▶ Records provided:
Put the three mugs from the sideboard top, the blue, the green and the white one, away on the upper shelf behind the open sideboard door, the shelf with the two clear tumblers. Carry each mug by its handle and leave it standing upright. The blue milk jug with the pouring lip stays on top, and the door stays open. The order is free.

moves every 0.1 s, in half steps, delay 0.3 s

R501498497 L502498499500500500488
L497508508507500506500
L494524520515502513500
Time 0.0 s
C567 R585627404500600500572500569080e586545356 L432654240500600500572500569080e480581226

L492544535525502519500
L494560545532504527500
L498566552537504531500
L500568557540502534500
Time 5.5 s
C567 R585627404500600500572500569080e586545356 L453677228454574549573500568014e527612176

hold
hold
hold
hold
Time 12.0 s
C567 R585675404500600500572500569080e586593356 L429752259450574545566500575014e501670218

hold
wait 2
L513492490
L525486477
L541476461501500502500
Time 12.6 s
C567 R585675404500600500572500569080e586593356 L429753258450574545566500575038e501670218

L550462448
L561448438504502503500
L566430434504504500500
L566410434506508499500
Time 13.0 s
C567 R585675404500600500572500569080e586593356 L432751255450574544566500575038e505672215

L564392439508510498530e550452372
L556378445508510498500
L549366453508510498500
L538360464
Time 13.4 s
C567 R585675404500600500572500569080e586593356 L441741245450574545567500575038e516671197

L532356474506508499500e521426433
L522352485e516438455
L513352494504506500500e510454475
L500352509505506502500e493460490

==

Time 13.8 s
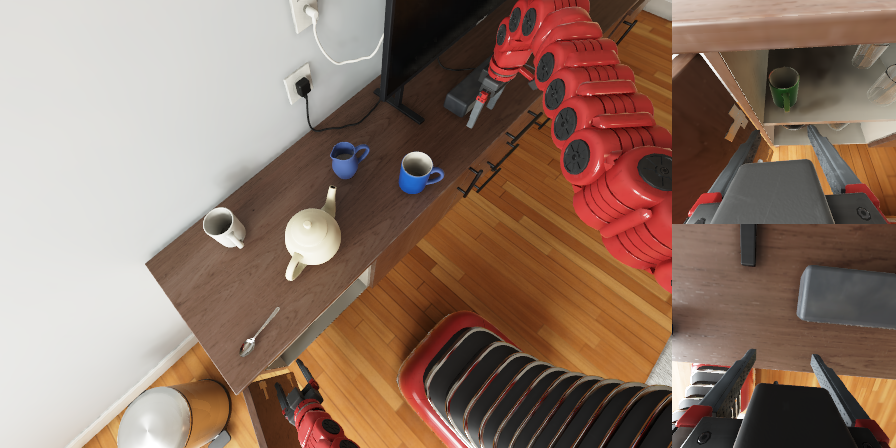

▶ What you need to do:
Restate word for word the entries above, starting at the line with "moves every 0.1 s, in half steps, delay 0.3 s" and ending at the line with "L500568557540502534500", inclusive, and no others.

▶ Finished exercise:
moves every 0.1 s, in half steps, delay 0.3 s

R501498497 L502498499500500500488
L497508508507500506500
L494524520515502513500
Time 0.0 s
C567 R585627404500600500572500569080e586545356 L432654240500600500572500569080e480581226

L492544535525502519500
L494560545532504527500
L498566552537504531500
L500568557540502534500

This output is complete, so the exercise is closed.